One of the biggest challenges in sales enablement (aka sales effectiveness, sales productivity, sales excellence) is ensuring that every sales rep knows what to say in different selling situations. In response there has been an explosion in the number of software vendors in the business of sales enablement automation using video role plays. Here’s how they work:
- Sales leaders put forward selling scenarios to the sales force.
- Sales reps then use the camera and microphone on their computers to record their responses on how they would handle those scenarios in the real world.
- Fellow sales reps vote on who has the best pitch, overcomes an objection the best way, etc.
Here’s how a few of these vendors describe what they do on their websites:
- Allego – Sales enablement and video learning platform that simplifies your onboarding, training, coaching, and certification of distributed teams through mobile and web.
- Brainshark Sales Coaching Solutions – Leading companies rank “coaching and mentoring” as the MOST important role front line sales managers play. Yet few organizations do so effectively.
- Commercial Tribe – Video-based practice solution enables sales training to stick – helping sales reps hit the number.
- HireVue Accelerate – Digital coaching and structured practice for customer facing teams.
- LearnCore Pitch IQ – Practice and coach with virtual role play to ensure that 100% of your team is on message.
- MindTickle – Sales readiness software that empowers sales reps with the knowledge to win. Scale your sales team while improving effectiveness. Build a culture of sales excellence.
- Rehearsal VRP – a video-based training platform that allows you to efficiently train your team anywhere, any time.
- SalesHood – We modernize on-boarding, coaching and storytelling to grow revenue faster by automating how teams share knowledge.
All of the above solutions are based on practice. Practice is essential to win. So what’s missing?
The answer, to borrow a sport’s metaphor, is ‘game film’ or ‘game tape’ of what happens on the field, in real sales calls, with real buyers.
I was talking with my friend Joe Pappalardo at Everbridge who drew from his experience coaching football teams to elaborate:
A football team gets on the practice field and goes to the weight room to build muscle memory. They also go to the film room to build mind memory. I don’t know many championship teams who didn’t both practice AND watch game tape.
After intercepting the pass from Russell Wilson to win Super Bowl XLIX for the Patriots, Malcom Butler was asked, “Tell me about the pick (interception).” His answer, “Preparation. We studied film.”
Here are reasons why you need ‘game film’ in addition to ‘practice film.’
- There is no better teacher than life. My wife, Ellen, has a master’s in education, so she knows what she’s talking about. She said that people learn through authentic meaningful experiences. I love that description. If your experience is authentic, the lesson is much more likely to stick with you. There is nothing more authentic than a real sales call with a real buyer who can get you a real commission check. ExecVision gives you the ability to revisit which is like having a DVR for your sales team.
- Practice doesn’t throw you curve balls the way the game does. No matter how great the practice scenario, I promise that you will never encounter a real selling situation that is the same.

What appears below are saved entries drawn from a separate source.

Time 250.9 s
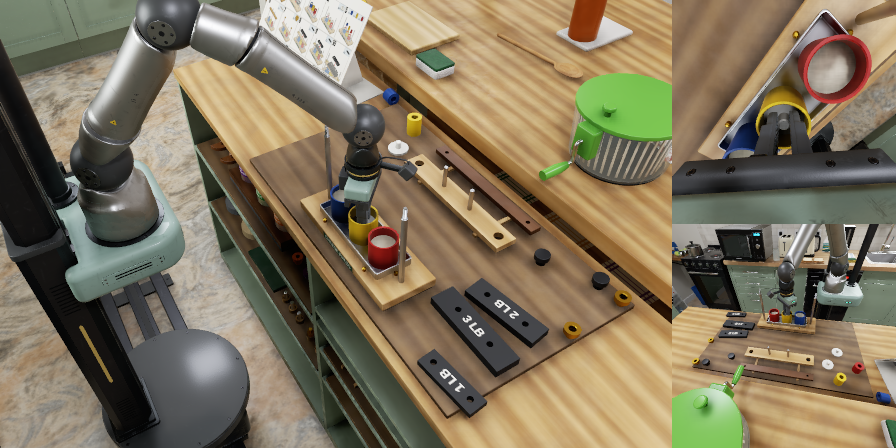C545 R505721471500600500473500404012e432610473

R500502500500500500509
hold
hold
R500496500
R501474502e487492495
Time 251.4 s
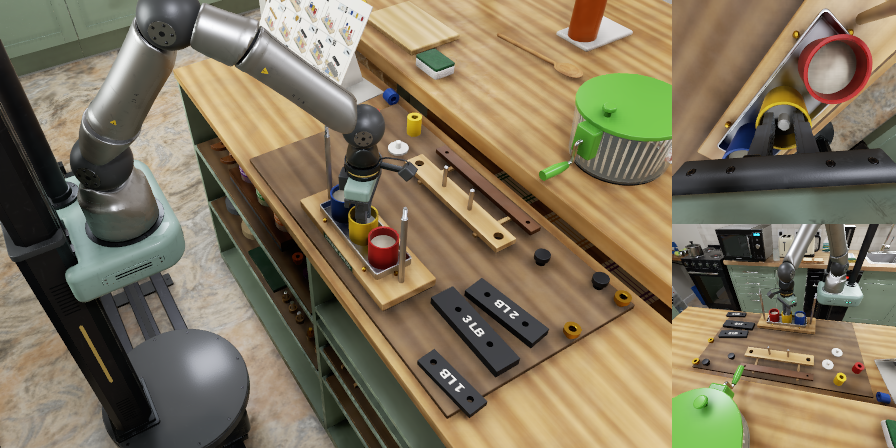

Reviewing the game film of the sales call allows you to understand what to do the next time a buyer does something you don’t anticipate.

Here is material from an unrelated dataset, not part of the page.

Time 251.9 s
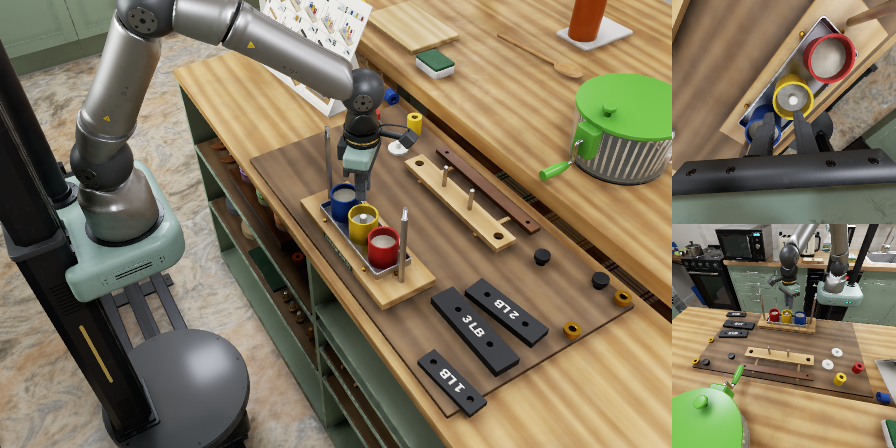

- People don’t practice like they play. Psychologically, practice is different because you know you have a safety net. In the game, there is no safety net. Talking to a computer camera is very different than executing a sales call with a real life human buyer. Sales reps who are certified on video practice software frequently sell differently in the real world. Without ExecVision game film you have no visibility into this.

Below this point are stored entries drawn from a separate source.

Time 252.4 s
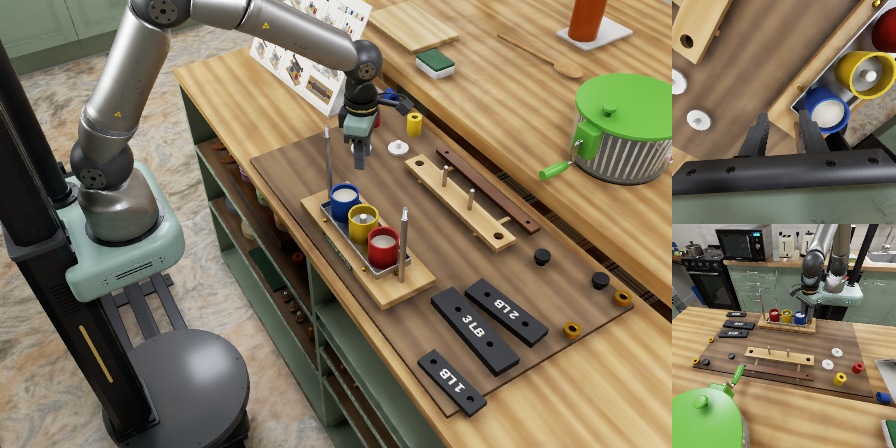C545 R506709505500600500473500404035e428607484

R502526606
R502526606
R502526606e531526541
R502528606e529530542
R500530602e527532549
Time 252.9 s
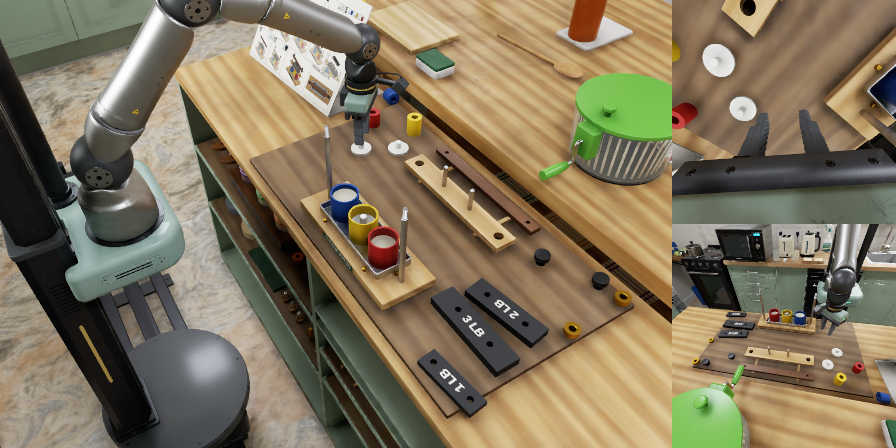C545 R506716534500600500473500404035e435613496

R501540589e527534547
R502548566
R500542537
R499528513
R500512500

- Practice takes time. Yes, practice is critical. But too much practice takes sales reps away from how they make a living – selling. The benefit of game film is that you can keep selling and still keep learning.
This begs the question. If budgets are limited and you can only have ‘practice film’ or ‘game film’ which one would you choose?
As a sales (or sales enablement) leader, how do you balance learning from practice and learning from the game?